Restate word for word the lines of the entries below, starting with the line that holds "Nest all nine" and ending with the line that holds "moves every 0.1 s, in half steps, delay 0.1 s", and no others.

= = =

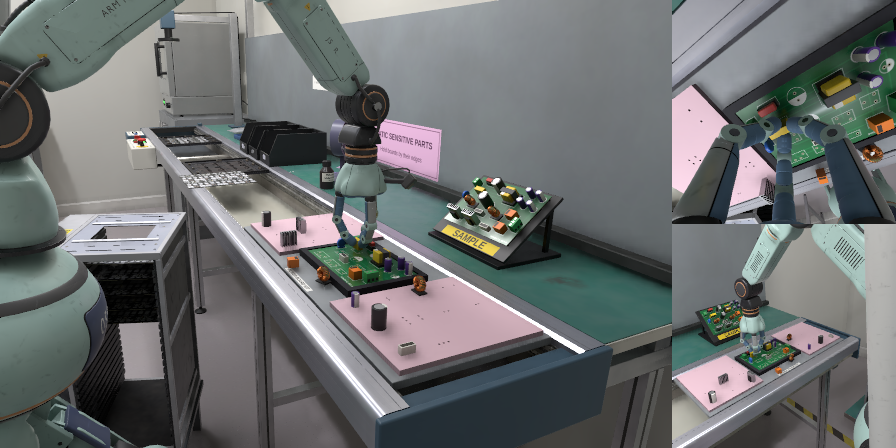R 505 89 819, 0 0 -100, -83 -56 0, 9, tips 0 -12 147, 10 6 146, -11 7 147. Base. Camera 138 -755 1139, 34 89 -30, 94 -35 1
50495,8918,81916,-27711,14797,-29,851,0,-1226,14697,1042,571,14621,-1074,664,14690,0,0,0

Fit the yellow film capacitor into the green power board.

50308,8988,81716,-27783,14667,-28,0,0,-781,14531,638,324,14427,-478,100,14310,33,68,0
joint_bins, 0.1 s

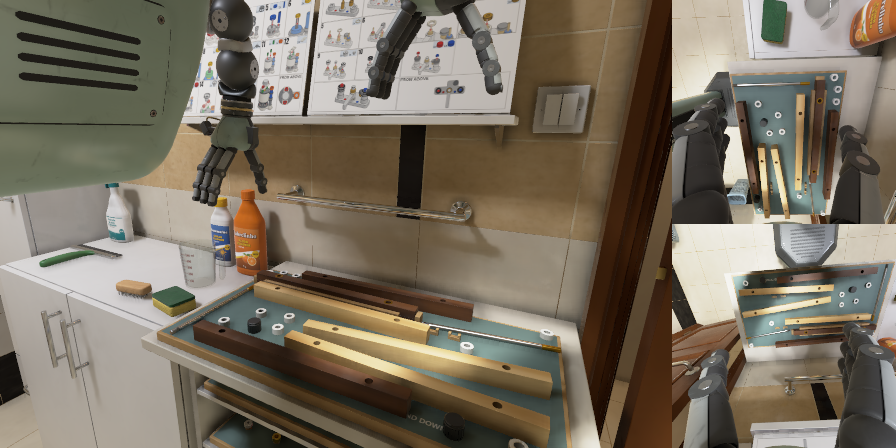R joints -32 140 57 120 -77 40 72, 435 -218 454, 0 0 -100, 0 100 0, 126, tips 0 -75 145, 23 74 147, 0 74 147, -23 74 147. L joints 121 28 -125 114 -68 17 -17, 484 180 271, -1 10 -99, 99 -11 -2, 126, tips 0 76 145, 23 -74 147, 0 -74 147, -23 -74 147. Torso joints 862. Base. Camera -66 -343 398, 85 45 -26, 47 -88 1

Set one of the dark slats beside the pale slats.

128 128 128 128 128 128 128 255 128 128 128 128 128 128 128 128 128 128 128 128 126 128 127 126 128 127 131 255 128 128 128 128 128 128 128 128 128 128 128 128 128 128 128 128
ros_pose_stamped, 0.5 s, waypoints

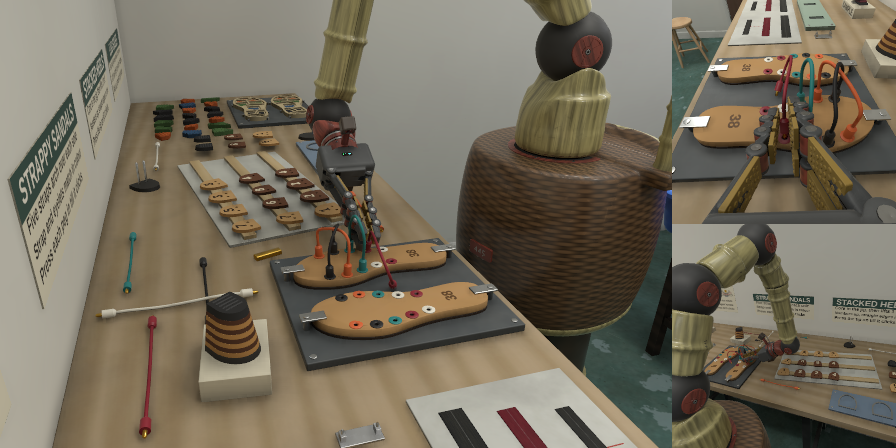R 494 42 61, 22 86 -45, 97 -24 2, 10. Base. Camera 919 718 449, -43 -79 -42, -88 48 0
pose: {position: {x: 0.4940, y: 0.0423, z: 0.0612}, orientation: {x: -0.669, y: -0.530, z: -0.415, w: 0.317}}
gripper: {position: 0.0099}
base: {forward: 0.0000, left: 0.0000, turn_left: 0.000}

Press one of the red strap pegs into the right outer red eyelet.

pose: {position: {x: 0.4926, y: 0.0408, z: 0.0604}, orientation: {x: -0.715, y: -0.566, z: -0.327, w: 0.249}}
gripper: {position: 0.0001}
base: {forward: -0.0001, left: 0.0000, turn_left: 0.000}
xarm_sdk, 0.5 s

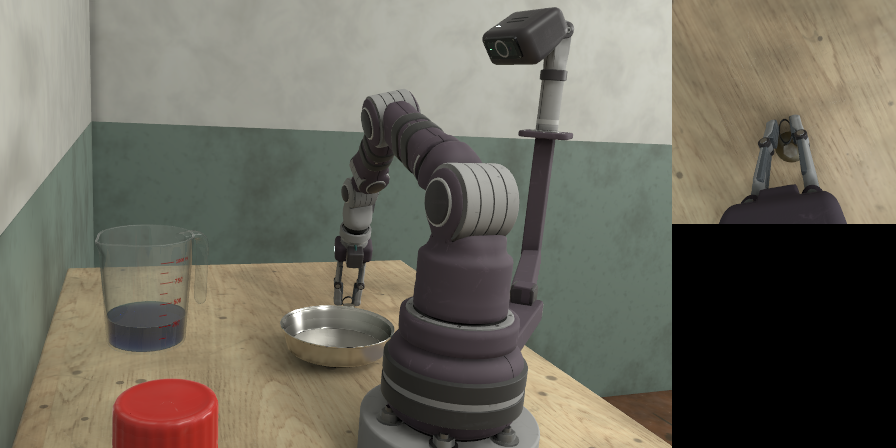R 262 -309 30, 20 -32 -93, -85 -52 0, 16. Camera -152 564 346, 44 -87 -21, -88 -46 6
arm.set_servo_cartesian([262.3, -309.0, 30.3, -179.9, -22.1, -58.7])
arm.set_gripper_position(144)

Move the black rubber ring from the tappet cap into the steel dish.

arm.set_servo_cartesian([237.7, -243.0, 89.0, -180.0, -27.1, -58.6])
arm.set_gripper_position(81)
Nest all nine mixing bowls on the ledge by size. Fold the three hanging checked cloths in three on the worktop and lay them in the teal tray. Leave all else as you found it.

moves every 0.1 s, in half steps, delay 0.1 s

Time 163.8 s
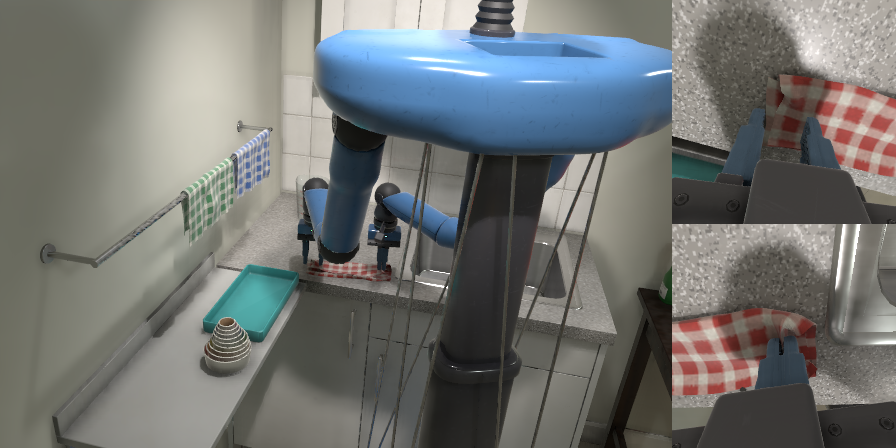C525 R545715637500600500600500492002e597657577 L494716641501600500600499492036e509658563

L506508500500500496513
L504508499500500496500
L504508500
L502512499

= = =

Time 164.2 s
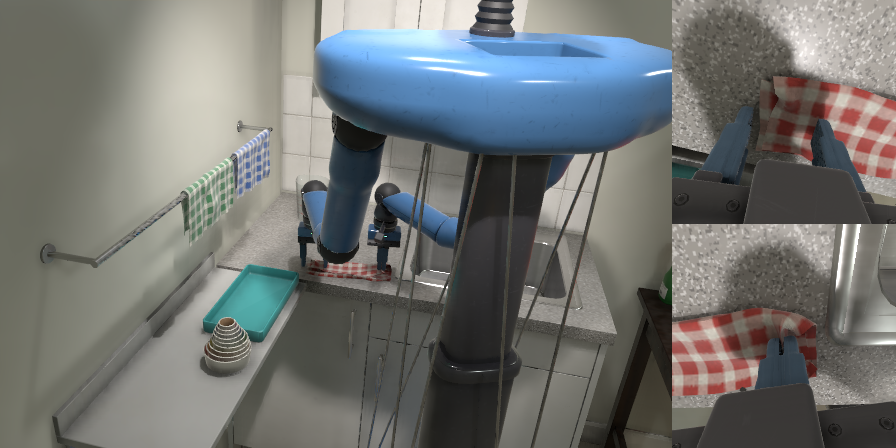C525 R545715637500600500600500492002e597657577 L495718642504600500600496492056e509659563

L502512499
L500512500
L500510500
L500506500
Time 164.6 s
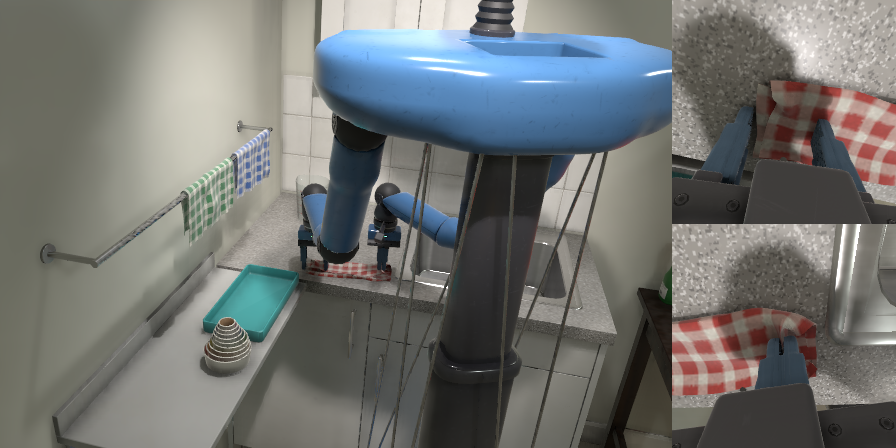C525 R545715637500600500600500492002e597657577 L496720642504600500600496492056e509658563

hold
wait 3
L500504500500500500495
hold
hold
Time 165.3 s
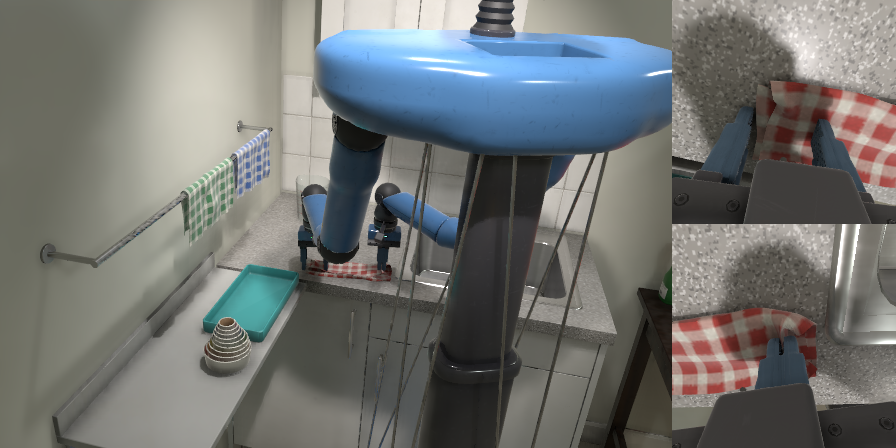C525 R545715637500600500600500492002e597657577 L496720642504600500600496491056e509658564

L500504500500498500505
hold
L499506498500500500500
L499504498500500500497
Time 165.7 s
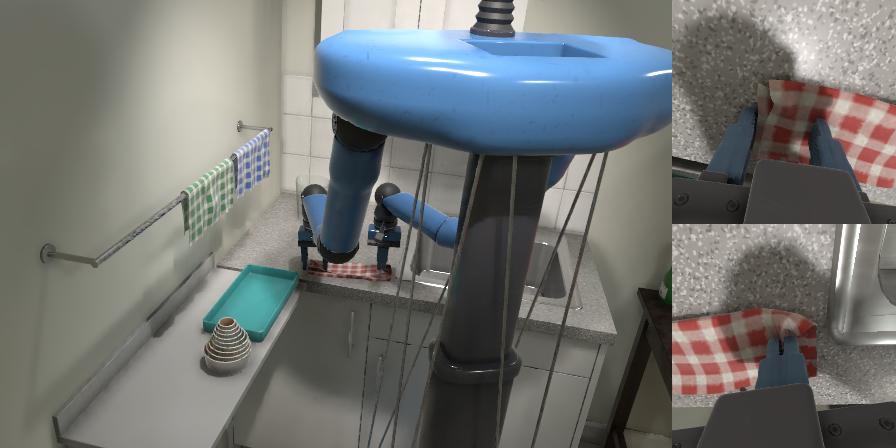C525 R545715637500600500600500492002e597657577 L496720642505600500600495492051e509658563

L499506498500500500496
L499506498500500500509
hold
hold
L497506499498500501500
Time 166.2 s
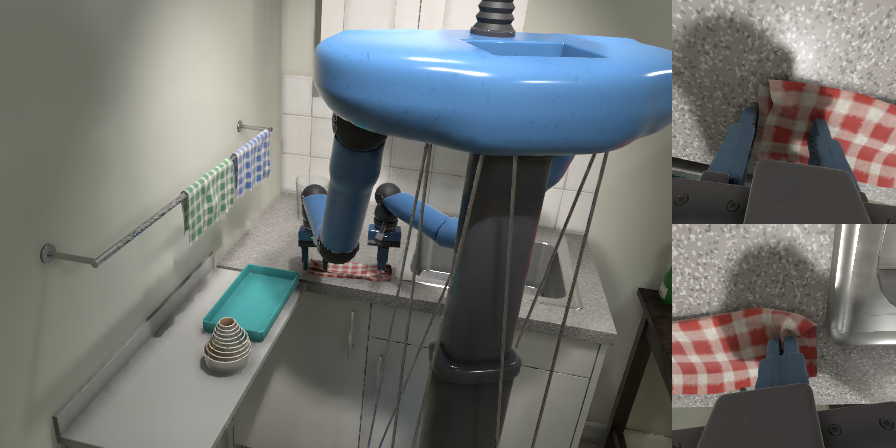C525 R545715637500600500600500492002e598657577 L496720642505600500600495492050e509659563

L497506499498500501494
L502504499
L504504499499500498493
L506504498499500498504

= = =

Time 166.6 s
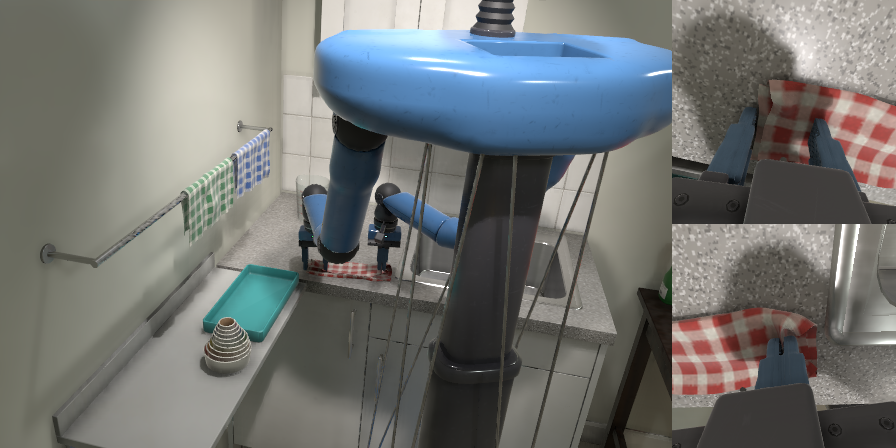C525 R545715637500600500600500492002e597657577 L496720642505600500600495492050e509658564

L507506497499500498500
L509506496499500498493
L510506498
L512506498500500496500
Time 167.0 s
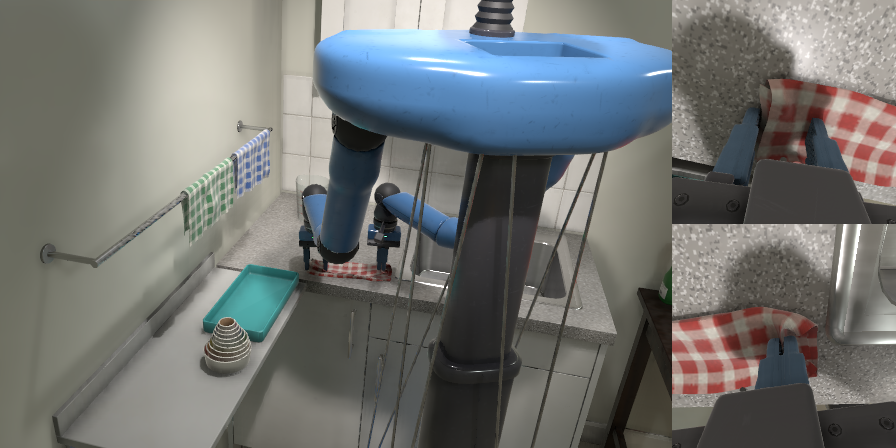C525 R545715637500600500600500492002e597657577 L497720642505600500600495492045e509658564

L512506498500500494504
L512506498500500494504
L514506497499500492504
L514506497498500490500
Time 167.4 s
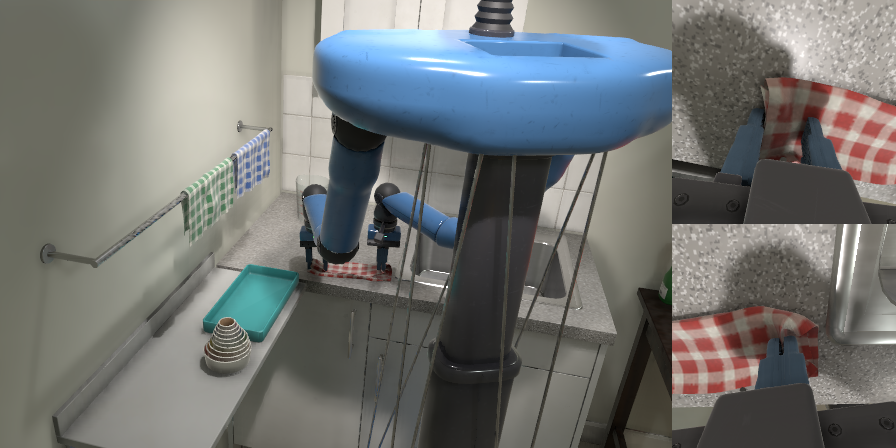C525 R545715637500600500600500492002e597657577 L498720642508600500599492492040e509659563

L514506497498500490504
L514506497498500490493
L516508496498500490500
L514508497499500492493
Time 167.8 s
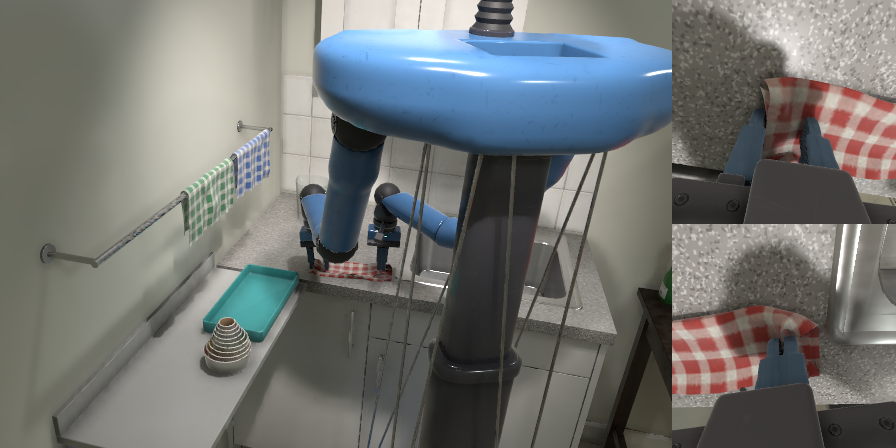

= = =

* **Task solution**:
Nest all nine mixing bowls on the ledge by size. Fold the three hanging checked cloths in three on the worktop and lay them in the teal tray. Leave all else as you found it.

moves every 0.1 s, in half steps, delay 0.1 s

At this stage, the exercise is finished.